In 1975, Emons was first sued in a DES-related lawsuit. Emons notified Liberty, and requested that Liberty defend Emons in the suit and indemnify Emons if Emons were found liable. Liberty refused the defense and coverage requests and Emons thereafter retained on its own behalf the firm of Greenberg, Irwin, Pellman & Slade ("the Greenberg Firm") to represent Emons in both the burgeoning number of DES lawsuits, as well as in a suit against Liberty seeking coverage under the Policies ("the Coverage Action").

In 1978, Emons and Liberty reached an interim settlement of the Coverage Action ("the Interim Settlement"), which provided that Liberty pay for Emons's costs in defending against the DES cases. Emons apparently continued to control its defense of the DES cases through counsel chosen by Emons. Through 1980, Emons was represented by the Greenberg Firm, which then split its membership and Emons's counsel became the firm of Slade, Pellman & Biehl. In 1982, Slade, Pellman & Biehl became Slade & Pellman. These firms successively represented Emons in the DES cases, with Liberty, pursuant to the Interim Settlement, paying all of Emons's defense costs. At the same time, these successive firm entities represented Emons in the Coverage Action against Liberty.

In 1988, Emons (represented by Slade & Pellman) and Liberty reached a final settlement of the Coverage Action ("the Settlement Agreement"), pursuant to which Liberty agreed to continue paying Emons's DES defense costs and to pay indemnification to Emons subject to per claim and aggregate limits, as well as limits on coverage of so-called "third generation claims."*fn1 In 1989, Slade & Pellman became Slade, Moross, Rahl, Glatzer & Stamm ("Slade Moross").

On April 13, 1990, Jeffrey L. Glatzer, Esq. ("Glatzer"), a Slade Moross partner, informed Liberty DES Claims Examiner Jerry Clark ("Clark") that Slade Moross would be merging with the Anderson Firm. Clark indicated that he did not believe Liberty would object to the Anderson Firm defending the DES cases. The parties dispute whether during this conversation Glatzer informed Clark that the Anderson Firm represented interests adversarial to Liberty in certain unrelated coverage actions. On May 1, 1990, Slade Moross merged into the Anderson Firm, the Slade Moross attorneys involved in representing Emons prior to the merger continuing in that capacity as members of the Anderson Firm. On the same day as the merger, Liberty informed Glatzer that it would not agree to the Anderson Firm continuing in the role of DES counsel, in which role Slade Moross and its predecessor firms had served. Liberty stated that its basis for objecting was the Anderson Firm's involvement in unrelated coverage actions against Liberty.

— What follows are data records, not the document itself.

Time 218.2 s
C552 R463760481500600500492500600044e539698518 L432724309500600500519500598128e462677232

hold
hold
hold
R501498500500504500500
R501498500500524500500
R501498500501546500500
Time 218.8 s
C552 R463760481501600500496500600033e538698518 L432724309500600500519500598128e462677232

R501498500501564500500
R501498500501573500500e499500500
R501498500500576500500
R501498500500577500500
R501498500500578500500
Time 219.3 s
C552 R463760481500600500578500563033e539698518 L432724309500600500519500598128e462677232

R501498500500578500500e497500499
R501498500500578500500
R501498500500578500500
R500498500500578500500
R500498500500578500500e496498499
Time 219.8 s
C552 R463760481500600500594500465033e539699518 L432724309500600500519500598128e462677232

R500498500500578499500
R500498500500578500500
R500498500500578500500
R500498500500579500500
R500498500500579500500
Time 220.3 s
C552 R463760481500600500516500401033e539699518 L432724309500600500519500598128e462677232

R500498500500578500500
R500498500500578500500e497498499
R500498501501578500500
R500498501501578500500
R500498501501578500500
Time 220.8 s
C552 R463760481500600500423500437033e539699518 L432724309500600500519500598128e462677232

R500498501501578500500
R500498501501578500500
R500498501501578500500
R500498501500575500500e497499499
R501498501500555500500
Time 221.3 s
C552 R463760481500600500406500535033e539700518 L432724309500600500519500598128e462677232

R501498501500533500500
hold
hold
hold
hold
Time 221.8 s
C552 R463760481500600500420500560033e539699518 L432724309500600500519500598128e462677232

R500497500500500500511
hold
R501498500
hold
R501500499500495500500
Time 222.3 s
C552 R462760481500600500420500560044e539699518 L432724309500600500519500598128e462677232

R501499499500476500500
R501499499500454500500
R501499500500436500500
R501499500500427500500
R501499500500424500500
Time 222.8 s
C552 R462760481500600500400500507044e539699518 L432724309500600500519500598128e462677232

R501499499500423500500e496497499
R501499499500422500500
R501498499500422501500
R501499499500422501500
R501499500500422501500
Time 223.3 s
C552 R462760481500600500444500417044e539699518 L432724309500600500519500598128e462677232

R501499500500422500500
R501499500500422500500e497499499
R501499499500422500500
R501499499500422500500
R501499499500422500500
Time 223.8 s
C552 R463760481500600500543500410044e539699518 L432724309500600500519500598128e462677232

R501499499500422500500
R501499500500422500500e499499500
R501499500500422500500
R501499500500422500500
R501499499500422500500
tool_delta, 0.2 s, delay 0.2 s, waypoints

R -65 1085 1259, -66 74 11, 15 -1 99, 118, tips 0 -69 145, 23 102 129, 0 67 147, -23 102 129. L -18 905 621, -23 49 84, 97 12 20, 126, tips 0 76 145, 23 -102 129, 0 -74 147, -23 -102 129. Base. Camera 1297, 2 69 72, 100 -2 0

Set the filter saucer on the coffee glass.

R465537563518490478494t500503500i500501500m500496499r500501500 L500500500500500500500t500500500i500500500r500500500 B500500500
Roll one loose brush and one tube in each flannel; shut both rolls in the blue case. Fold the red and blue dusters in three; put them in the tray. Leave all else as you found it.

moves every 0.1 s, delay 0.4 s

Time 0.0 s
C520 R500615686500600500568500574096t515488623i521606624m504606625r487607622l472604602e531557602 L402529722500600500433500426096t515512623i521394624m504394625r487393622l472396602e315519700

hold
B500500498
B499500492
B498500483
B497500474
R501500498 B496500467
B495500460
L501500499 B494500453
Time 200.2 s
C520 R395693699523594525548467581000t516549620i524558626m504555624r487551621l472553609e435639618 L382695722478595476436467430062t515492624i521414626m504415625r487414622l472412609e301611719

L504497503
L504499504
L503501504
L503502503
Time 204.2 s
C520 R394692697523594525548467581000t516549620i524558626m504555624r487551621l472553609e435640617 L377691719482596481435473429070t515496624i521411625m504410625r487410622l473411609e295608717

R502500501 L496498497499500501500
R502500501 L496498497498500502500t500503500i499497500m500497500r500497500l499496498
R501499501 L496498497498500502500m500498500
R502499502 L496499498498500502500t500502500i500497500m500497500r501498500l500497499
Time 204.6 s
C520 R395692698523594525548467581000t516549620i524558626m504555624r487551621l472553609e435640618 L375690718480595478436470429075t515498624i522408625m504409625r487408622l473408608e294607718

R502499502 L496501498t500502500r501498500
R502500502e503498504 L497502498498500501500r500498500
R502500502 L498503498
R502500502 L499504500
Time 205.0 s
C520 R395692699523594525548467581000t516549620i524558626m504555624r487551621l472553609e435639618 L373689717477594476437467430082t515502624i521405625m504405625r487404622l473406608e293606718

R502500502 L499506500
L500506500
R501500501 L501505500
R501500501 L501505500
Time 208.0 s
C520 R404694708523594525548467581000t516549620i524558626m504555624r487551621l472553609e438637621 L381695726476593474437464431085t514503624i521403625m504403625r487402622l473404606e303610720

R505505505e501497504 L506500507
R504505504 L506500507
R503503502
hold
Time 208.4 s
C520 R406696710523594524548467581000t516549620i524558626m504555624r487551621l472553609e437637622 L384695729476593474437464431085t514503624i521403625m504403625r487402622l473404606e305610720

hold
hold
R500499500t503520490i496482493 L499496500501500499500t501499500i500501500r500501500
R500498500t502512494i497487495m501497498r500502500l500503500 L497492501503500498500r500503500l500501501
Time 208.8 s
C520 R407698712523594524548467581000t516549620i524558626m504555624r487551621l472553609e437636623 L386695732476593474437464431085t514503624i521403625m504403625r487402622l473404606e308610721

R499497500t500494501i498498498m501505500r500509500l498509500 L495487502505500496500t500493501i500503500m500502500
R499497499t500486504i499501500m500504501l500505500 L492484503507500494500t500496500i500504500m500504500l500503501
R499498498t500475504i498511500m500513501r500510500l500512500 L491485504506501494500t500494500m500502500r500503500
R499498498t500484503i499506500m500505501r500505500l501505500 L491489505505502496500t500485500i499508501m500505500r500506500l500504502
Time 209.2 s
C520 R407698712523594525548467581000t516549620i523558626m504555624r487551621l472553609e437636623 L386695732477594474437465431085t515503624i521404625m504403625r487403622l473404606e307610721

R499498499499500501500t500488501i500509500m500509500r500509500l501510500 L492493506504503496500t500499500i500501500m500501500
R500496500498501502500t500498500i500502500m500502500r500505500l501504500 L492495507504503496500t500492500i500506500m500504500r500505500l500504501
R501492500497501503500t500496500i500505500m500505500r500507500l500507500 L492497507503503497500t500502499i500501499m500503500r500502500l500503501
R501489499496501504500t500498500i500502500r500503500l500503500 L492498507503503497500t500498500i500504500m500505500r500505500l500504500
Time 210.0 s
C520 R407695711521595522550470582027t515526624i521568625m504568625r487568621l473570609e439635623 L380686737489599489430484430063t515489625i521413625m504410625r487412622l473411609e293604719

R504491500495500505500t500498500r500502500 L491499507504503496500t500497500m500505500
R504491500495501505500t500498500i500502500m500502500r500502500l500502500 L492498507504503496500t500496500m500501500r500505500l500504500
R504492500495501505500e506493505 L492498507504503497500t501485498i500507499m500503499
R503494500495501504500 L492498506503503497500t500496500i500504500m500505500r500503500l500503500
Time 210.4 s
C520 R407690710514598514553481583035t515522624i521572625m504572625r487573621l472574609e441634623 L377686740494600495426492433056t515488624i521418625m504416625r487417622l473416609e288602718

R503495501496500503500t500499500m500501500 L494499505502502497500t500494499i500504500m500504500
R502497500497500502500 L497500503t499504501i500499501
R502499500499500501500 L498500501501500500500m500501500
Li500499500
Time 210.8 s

On July 25, 1990, Liberty informed Emons that Liberty was assigning defense of the DES cases to another firm, Jacobson & Triggs, and that, if Emons refused to cooperate in the transfer of counsel, Liberty would no longer defend Emons in the DES cases, nor would it indemnify Emons under the Settlement Agreement or the Policies. On August 2, 1990, Emons brought suit against Liberty, Jacobson & Triggs and John F. Triggs, Esq. ("Triggs") in New York Supreme Court, County of New York, seeking a declaration of rights and a permanent injunction enjoining Liberty from interfering with Emons's attorney-client relationship with the Anderson Firm. Emons also sought monetary damages, including any unpaid defense or indemnity payments ("Coverage Payments") due Emons since May 1, 1990.

On August 13, 1990, Justice Ira Gammerman granted a request by Emons for a temporary restraining order preventing Liberty from interfering with Emons's relationship with the Anderson Firm, but refused to enjoin Liberty from withholding Coverage Payments pending a hearing on Emons's pending motion for a preliminary injunction. The case was subsequently removed to this Court, and, pursuant to a stipulation entered into between Emons on the one hand, and Jacobson & Triggs and Triggs ("the Triggs defendants") on the other, Emons's claims against the Triggs defendants were dismissed with prejudice on October 3, 1990. On October 4, 1990, the Court denied Liberty's motion to dismiss the Anderson Firm from representing Emons in this action. On October 9 and October 10, 1990, hearings were held on Emons's motion for a preliminary injunction. That latter motion is now before the Court.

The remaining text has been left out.